I think that in English classes we have lost a few things. One of those things is an attention to grammar that one really picks up when learning other languages. An attention to language itself. It sounds goofy to say it, but grammar really does matter. The Lord’s prayer is an example of this. For your convenience, here it is:
Our Father who art in Heaven
Hallowed Be Thy Name
Thy kingdom come
Thy will be done, on earth as it is in heaven
Give us this day our daily bread and forgive us our debts as we forgive our debtors,
Lead us not into temptation, but deliver us from evil,
For thine is the kingdom, the power, and the glory
Now and Forever, Amen.
I’m sure that you’re at some level acquainted with this or have at least heard part of it before. In the Gospels Jesus teaches this prayer to the disciples with the tagline “Pray like this…” That said I don’t know that I’d ever really heard the following: The verbs that I have taken in English as a request at best (“come”, “be done”, “give”, “forgive”, “lead”, “deliver”) are actually commands in Greek.
That’s to say that the prayer Jesus taught His disciples don’t feature questions that place God at a “respectful” distance. In this prayer we’re assuming a good deal of intimacy and a perhaps foreign concept to most of us in prayer. How is it that we command God to do anything?
Well, I don’t think there’s really much of a reason given explicitly why God would allow humans to speak to Him this way. However, nor is there a statement in which the Lord says to Moses, “Thou shalt speak to me like your overly-sensitive grandpa.”
I think for us to understand part of why Jesus teaches the disciples to pray like this we ought to read more of the Old Testament. People in the OT don’t pussyfoot around with God. Job comes just short of calling God a liar to His face, Moses tells God that if God is going to force him to go with the Israelites alone then God might as well kill him on the spot, the Psalmists talk to God with rage, sadness, joy and all the most profound human emotions possible.

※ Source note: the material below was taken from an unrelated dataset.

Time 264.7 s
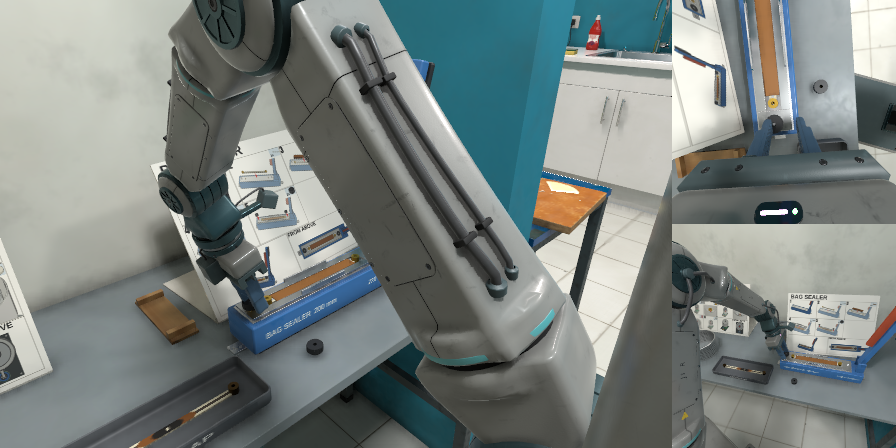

So, it seems that we have a model for prayer that is already more real than most of us know how to speak to God. There’s an element of sheer honesty and presence before God that we don’t want to imitate. Who would talk to God like that? Well, most (if not all) of the people in Scripture, for one thing.
On the other hand, this doesn’t immediately solve what we find Jesus doing with the Lord’s prayer.
If we look closely at the commands that Jesus encourages us to make of God in prayer, we find that that we are in fact invoking things that God is constantly doing throughout the biblical narrative. God is the one whose will is done, God is the ultimate giver, God forgives His people, God leads His people, God delivers His people. In short, through what Jesus encourages, we are praying on the basis of who God has revealed Himself to be in Scripture.
This is something that happens often in the Psalms. The character of God is brought out in prayer as something that grounds what is asked of God.
You might think of the Lord’s Prayer as leveraging who God is in prayer against Him, but then again you might think of it more as demanding that He to do the things that already flow from who God is. The ancient church fathers talked about knowing God by what He does or His “energies”. They claimed that this is the only way to know who God is: by what God does.
I find it interesting that the name God gives to Moses is “I am who I am” or “I will be what I will be”. Shortly thereafter God shows Himself to be a rememberer of His friends, a deliverer of His people, a keeper of promises, and a liberator of the oppressed. What He does shows us who He is.
It seems like God is more than willing to be commanded in prayer to be who He is. I dunno that it’s ever going to be something that becomes comfortable and I think that’s good. God is always calling us forward into deeper intimacy. Intimacy with God (and others?) is always uncomfortable ground. Why should prayer be any different?